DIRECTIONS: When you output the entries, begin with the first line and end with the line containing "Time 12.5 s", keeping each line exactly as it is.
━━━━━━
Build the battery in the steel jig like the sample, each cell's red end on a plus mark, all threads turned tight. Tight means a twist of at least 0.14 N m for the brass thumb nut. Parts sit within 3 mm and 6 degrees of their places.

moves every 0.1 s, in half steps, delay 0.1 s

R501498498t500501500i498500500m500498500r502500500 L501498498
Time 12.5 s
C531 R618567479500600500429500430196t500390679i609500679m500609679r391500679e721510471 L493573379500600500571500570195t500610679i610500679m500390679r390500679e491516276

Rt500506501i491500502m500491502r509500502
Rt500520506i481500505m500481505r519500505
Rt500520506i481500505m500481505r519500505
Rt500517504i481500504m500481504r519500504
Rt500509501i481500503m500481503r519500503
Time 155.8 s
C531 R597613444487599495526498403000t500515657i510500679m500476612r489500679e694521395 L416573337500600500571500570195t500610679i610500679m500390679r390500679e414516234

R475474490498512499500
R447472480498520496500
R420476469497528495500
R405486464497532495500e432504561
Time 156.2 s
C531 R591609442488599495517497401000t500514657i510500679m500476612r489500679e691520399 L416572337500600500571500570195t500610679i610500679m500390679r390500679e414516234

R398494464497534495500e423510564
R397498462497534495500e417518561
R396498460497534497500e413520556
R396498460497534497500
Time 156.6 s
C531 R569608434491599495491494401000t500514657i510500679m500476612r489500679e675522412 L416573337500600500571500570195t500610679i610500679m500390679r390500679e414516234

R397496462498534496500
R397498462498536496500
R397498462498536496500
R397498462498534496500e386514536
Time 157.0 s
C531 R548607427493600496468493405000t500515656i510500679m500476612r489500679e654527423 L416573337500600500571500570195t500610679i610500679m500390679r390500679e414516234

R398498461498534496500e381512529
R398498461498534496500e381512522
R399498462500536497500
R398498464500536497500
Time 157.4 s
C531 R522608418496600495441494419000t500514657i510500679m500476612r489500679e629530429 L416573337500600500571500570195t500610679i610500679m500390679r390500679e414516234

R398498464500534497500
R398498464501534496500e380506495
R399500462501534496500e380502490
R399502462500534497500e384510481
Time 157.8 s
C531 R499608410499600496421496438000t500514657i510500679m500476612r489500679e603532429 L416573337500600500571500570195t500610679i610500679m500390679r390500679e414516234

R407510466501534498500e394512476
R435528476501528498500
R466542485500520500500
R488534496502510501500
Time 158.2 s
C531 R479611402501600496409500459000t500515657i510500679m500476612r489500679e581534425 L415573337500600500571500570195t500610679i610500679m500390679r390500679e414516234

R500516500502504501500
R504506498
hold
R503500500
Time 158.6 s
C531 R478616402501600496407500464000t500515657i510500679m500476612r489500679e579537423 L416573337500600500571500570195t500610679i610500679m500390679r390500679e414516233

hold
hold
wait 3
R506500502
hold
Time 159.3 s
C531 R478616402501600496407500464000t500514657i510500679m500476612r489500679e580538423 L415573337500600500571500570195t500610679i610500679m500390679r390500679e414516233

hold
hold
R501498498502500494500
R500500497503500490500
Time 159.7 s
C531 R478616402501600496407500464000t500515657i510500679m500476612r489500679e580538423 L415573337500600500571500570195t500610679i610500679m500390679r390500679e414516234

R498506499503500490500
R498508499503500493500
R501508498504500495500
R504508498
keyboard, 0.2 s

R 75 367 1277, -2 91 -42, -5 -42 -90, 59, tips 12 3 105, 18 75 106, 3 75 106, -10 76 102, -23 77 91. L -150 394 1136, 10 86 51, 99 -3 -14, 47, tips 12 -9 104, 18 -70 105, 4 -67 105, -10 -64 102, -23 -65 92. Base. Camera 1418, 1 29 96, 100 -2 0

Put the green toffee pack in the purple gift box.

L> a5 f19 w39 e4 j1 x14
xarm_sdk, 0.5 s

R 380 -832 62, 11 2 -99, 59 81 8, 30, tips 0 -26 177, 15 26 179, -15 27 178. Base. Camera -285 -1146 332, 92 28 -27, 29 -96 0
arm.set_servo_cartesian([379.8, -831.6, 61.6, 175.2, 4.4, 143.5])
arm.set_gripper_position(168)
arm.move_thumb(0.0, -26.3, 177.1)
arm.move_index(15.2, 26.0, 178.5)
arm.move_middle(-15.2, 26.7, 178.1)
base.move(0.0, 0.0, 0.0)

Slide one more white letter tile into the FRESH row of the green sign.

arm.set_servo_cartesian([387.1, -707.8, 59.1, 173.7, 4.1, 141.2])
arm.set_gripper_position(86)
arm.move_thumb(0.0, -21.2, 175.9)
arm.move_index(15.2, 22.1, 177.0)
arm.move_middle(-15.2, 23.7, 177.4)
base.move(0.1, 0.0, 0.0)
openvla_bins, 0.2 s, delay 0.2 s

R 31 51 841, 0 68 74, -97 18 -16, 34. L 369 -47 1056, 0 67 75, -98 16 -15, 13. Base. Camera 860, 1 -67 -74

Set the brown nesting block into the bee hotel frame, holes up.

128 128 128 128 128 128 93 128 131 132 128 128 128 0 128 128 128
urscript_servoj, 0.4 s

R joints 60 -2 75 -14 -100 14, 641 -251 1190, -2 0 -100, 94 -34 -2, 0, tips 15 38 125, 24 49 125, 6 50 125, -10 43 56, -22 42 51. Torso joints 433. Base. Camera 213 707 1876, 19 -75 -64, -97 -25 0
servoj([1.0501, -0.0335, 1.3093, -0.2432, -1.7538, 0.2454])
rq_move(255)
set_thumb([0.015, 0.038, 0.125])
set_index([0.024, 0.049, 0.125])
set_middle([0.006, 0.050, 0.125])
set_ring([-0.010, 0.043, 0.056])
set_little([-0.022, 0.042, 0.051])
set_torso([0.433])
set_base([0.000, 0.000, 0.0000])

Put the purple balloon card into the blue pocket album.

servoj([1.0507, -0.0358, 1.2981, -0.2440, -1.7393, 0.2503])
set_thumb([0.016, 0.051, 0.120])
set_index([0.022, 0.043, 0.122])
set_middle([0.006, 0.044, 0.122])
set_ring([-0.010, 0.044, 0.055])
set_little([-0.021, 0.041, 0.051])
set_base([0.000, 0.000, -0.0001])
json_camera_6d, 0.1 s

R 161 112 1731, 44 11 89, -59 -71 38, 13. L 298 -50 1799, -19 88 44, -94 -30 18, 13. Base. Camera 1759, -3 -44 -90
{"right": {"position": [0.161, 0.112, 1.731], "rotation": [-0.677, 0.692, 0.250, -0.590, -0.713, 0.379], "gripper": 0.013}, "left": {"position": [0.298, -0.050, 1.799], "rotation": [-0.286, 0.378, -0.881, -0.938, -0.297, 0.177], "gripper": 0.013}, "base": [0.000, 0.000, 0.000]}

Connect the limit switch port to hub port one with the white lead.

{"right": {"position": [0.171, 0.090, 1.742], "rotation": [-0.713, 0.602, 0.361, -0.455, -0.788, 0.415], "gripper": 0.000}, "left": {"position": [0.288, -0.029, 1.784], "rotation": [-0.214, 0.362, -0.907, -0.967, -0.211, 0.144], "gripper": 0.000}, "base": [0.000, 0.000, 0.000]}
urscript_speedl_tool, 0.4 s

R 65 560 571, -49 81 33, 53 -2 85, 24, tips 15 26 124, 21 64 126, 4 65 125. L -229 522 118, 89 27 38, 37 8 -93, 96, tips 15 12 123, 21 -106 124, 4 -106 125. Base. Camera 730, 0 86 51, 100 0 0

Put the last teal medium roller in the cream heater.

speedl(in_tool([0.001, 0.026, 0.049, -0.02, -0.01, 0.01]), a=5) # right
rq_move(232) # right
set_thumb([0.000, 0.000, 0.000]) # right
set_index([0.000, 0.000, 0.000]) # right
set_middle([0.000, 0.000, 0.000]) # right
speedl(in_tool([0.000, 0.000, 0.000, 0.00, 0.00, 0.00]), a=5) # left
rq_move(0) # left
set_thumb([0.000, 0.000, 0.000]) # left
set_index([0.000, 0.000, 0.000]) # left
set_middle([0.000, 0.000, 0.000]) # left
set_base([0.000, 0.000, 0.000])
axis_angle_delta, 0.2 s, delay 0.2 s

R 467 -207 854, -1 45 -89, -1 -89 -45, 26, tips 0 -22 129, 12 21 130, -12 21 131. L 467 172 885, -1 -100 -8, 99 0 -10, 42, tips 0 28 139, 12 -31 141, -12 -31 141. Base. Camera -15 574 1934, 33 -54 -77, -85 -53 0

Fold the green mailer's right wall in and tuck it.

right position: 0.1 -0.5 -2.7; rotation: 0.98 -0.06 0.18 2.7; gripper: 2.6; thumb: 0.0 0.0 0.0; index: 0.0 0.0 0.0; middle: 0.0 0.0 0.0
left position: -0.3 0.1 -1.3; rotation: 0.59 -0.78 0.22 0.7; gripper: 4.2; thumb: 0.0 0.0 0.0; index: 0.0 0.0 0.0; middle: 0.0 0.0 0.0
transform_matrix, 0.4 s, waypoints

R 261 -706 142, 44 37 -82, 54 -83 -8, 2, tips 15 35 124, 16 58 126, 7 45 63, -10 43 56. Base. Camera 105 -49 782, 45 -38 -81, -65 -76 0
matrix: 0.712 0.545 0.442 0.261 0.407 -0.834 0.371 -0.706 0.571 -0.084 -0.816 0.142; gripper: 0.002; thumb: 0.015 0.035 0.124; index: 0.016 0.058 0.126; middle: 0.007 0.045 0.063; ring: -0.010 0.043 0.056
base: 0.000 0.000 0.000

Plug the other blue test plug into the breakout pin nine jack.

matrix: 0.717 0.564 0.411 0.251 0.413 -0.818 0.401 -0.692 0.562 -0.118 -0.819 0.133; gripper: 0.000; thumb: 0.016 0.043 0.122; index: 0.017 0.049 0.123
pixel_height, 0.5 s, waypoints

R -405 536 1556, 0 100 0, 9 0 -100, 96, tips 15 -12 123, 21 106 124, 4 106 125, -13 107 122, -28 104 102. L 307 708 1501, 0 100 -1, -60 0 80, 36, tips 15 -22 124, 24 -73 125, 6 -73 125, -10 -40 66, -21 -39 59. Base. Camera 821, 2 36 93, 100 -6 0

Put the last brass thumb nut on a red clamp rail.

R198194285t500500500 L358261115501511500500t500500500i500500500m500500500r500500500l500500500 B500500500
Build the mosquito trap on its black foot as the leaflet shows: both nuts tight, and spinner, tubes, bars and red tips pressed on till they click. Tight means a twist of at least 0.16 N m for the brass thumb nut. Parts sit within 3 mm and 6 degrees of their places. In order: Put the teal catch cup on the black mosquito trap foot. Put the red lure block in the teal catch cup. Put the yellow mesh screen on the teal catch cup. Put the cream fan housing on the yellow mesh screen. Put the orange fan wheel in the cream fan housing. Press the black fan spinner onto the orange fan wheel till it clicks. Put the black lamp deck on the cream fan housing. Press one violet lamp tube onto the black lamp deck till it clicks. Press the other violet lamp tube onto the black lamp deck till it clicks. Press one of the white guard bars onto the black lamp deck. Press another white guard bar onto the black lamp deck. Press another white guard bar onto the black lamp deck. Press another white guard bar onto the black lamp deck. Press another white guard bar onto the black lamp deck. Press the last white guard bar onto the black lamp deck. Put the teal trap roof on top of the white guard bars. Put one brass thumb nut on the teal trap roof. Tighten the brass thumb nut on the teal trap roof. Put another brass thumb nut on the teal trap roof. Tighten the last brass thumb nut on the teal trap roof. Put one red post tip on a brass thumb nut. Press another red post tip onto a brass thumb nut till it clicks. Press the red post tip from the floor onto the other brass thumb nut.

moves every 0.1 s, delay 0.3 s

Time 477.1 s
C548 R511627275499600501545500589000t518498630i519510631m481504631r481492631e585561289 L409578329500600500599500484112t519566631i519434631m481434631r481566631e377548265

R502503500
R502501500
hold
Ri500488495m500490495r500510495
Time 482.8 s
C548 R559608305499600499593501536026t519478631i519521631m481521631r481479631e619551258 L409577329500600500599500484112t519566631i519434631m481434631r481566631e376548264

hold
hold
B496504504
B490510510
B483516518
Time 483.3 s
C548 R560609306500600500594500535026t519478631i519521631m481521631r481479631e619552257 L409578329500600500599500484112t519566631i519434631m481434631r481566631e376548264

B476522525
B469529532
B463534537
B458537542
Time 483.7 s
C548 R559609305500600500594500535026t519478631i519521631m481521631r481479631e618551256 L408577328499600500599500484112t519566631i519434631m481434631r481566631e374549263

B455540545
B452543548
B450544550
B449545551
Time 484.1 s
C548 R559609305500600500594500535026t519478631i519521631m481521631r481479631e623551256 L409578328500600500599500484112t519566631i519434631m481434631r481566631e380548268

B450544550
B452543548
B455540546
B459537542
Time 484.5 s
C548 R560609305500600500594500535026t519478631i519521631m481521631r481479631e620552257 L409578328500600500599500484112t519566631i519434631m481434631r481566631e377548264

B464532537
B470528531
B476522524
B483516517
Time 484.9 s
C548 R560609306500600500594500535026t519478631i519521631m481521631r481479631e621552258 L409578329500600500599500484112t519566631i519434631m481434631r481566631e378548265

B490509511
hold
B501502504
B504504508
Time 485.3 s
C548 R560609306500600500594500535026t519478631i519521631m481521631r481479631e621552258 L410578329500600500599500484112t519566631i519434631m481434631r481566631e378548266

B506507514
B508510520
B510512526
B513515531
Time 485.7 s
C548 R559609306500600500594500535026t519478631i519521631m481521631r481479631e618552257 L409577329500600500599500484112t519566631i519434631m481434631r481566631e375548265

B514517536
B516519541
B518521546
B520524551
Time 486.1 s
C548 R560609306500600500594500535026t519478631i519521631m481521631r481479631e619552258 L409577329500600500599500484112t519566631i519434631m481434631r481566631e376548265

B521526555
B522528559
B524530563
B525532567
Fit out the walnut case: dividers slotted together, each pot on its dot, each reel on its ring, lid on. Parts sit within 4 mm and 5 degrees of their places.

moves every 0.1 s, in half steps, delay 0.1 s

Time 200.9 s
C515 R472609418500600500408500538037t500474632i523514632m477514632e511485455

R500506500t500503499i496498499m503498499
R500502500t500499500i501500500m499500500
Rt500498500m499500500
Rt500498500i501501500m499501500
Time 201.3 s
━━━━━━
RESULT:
Build the battery in the steel jig like the sample, each cell's red end on a plus mark, all threads turned tight. Tight means a twist of at least 0.14 N m for the brass thumb nut. Parts sit within 3 mm and 6 degrees of their places.

moves every 0.1 s, in half steps, delay 0.1 s

R501498498t500501500i498500500m500498500r502500500 L501498498
Time 12.5 s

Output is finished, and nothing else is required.